On writing about surfing for non-surfers: Barbarian Days is for “the general reader, who’s usually not a surfer,” Finnegan told Outside Online. “I try to ease people into the water, keep them oriented, introduce the terms of art without dumbing things down. Give readers a stake in every surf scene, not necessarily through the action, but through the characters, or through the character of the break — every spot is different…and some are Shakespearean, worth a book in themselves.”
Christina Baker Kline
Literary cred: Kline is the author of seven novels, including Orphan Train, a No. 1 New York Times best-seller that was published in 40 countries.
Notable book: A Piece of the World, published this year, is a fictionalized portrait of Christina Olson, the real-life inspiration for artist Andrew Wyeth’s famous 1948 painting “Christina’s World.”

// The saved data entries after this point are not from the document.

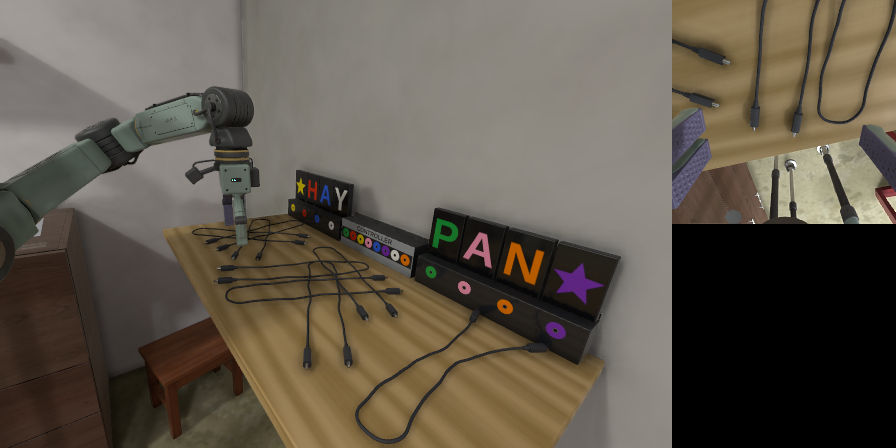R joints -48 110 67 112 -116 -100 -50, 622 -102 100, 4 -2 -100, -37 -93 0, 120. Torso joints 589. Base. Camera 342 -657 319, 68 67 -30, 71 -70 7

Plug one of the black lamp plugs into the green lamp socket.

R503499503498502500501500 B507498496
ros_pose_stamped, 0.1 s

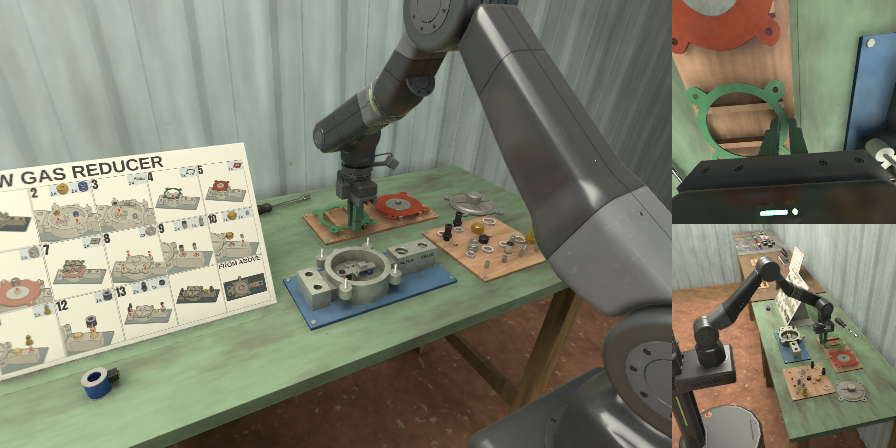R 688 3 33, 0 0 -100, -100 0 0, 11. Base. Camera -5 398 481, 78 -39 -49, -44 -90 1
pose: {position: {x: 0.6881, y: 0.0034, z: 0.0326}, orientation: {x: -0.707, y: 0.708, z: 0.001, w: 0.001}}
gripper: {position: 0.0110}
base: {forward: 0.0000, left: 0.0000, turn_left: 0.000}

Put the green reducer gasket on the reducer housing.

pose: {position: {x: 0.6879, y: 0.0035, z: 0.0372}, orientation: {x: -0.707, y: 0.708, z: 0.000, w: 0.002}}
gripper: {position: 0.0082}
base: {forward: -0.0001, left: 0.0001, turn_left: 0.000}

On her Maine roots: Kline grew up in Maine, like Christina Olson, with parents who were “sort of counterculture in the 60s and 70s,” she told The Montclair Local. Her family lived on a small island there without running water, heat, or electricity. “We lived like she did, in this primitive way that was actually pretty livable,” Kline told the paper.
Alice McDermott
Literary cred: McDermott is the author of eight novels, including Charming Billy, winner of the National Book Award, and After This, At Weddings and Wakes, and That Night, all finalists for the Pulitzer Prize.

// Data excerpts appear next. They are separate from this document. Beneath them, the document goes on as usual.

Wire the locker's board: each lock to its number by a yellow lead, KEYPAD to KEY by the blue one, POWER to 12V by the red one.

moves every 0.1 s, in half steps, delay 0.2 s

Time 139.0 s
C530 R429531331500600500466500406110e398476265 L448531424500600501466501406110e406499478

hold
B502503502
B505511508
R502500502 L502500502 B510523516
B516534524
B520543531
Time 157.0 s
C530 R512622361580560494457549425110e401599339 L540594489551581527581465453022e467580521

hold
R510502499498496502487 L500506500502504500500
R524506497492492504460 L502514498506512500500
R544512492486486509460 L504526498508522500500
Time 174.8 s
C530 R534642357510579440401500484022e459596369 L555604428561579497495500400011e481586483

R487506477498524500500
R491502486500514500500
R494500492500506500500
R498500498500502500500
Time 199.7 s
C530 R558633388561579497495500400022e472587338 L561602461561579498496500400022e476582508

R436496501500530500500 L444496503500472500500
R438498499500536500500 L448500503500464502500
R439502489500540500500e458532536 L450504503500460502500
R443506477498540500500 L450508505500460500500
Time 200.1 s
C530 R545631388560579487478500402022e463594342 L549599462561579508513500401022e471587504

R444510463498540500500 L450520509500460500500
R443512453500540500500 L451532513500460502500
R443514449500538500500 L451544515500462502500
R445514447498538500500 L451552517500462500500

Notable book: Her latest novel, The Ninth Hour, published in 2017, is the story of an order of nuns and the people they serve in Irish-Catholic Brooklyn in the early 20th Century. The Boston Globe called the book “a tour de force.”
On nuns: In McDermott’s view, nuns have gotten a bad rap. “A lot of the stereotypes…[come] from writers looking at the nuns from 6-year-old eyes and from their childhood memories–that they were mean, they were scary, they screamed at us, that they said stupid things about not wearing patent leather shoes,” the author told The Baltimore Sun. “That childish point of view has corrupted our understanding of the good the nuns did– tremendous good–and of what an opportunity entering the convent presented for women at a certain time. The nuns weren’t all sadists. … They were ambitious women.”
Tracy K. Smith
Literary cred: Smith began her tenure as the 22nd U.S. Poet Laureate in fall 2017, and is the author of three books of poetry, including Life on Mars, which won the 2012 Pulitzer Prize.

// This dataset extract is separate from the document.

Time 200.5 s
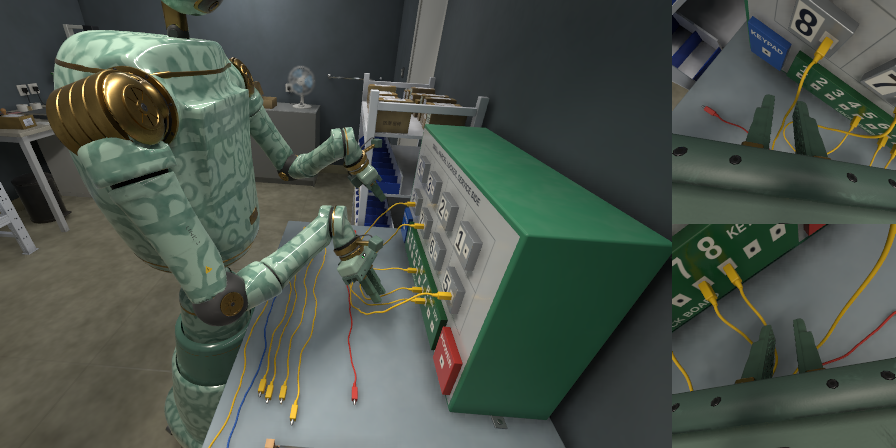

Notable book: Her memoir, Ordinary Light, was published in 2015. Smith told Poets & Writers Magazine: “In writing this book, I was forced to speak about and into many of the silences that ran through my life: silence about race, silence about the painful features of African American history, silence about my own choice to turn away from or re-envision the religious faith I was raised in.”
Next up: Her latest collection of poems, Wade in the Water, will be released in April 2018.
Luis Alberto Urrea
Literary cred: Urrea was a Pulitzer Prize finalist for his work of nonfiction, The Devil’s Highway, and is the best-selling author of the novels The Hummingbird’s Daughter, Into the Beautiful North, and Queen of America, as well as the short story collection The Water Museum, a PEN/Faulkner Award finalist.
Notable Book: The Devil’s Highway is the true story of 26 men who tried to cross into the U.S. from Mexico. Only 12 of them survived. The Boston Globe said Urrea, who was born in Tijuana to a Mexican father and an American mother, “writes about US-Mexican border culture with a tragic and beautiful intimacy that has no equal.”
Next up: His next novel, The House of Broken Angels, will be published in March 2018.